Es passiert oft: Mieter vereinbaren mit ihren Vermietern, dass sie den alten Bodenbelag ihrer Wohnung selbst entfernen. Doch beim Abriss kommen darunter zerbrochene Platten zum Vorschein – das könnte Asbest sein.

Erst 1993 wurde der krebserregenden Baustoff in Deutschland verboten. Zuvor war Asbest jahrzehntelang als billiger brandhemmender, wärmedämmender und säurebeständiger Stoff beliebt und wurde vielfältig verbaut: in Fassadenplatten, Dachpappe und -platten, Bodenbelägen und sogar in Putz, Fliesenkleber oder Spachtelmasse. Gefährlich wird Asbest erst beim Aufbrechen, Abschleifen oder Abreißen, wenn zuvor fest verbundene Fasern freigesetzt werden. Meist ist es für Mieter nicht leicht zu ermitteln, ob sie es mit Asbest zu tun haben. Jedoch haben Mieter im Zusammenhang mit Asbest Rechte:

Auskunftsrecht: Der Vermieter ist zu einer verbindlichen Auskunft verpflichtet. Am besten sollte die Anfrage schriftlich gestellt werden. Falls der Vermieter nicht reagiert oder die Auskunft verweigert, können Mieter selbst ein Institut beauftragen, Proben zu nehmen. Bestätigt sich der Asbestverdacht, muss der Vermieter die Kosten für die Untersuchung erstatten.

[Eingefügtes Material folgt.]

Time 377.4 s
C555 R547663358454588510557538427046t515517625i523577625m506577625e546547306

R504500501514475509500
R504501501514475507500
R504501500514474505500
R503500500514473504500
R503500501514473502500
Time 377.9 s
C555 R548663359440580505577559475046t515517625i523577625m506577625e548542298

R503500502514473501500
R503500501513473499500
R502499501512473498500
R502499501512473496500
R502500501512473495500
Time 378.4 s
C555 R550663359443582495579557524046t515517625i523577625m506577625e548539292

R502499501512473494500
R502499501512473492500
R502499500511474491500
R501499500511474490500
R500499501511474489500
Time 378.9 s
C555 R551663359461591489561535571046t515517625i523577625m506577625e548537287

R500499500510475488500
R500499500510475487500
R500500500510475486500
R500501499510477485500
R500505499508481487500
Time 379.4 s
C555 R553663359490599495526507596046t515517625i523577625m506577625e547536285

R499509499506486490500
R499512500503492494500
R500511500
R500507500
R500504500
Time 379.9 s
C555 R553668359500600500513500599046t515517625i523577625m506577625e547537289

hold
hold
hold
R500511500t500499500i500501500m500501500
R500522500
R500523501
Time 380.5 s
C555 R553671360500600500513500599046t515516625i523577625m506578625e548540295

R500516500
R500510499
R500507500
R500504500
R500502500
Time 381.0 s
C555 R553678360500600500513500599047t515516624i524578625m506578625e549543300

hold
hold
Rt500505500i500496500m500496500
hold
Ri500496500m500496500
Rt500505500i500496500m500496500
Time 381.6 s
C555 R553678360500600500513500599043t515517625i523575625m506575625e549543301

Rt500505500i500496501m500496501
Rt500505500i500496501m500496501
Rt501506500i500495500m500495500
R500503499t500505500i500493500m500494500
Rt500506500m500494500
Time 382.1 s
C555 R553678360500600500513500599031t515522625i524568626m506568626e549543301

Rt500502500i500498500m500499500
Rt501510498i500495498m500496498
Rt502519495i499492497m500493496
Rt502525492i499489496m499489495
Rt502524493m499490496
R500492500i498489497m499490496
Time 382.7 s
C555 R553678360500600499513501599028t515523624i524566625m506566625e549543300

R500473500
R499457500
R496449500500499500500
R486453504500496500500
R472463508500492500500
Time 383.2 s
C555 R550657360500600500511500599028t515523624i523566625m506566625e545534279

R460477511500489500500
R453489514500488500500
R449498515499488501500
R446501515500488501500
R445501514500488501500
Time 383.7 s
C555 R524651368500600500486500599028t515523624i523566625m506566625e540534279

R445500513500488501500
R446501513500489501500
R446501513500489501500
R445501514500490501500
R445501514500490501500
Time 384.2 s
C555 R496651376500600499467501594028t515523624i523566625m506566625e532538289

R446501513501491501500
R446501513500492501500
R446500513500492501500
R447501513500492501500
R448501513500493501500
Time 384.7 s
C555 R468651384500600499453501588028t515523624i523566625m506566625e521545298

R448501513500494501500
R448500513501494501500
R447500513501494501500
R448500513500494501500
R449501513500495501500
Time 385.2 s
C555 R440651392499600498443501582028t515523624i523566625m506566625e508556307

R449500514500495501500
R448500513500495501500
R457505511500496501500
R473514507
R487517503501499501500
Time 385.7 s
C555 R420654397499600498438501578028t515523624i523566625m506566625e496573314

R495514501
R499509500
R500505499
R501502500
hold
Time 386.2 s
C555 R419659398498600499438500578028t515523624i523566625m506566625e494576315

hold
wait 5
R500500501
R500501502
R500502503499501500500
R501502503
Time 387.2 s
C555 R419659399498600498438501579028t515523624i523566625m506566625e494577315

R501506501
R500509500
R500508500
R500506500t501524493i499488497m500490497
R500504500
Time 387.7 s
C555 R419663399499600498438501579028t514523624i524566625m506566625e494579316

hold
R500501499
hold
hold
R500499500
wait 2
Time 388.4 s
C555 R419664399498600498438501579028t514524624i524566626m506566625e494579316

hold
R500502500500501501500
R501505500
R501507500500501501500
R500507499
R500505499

Mietminderung: Eine Mietminderung ist zulässig, wenn eine Wohnung nicht mehr nutzbar ist, ohne die Gesundheit zu gefährden. Der Mieter muss den Vermieter schriftlich über den Mangel informieren und auffordern, ihn zu beseitigen. Eine Mietminderung von zehn Prozent gilt als angemessen (Landgericht Berlin, Az.: 65 S 419/10).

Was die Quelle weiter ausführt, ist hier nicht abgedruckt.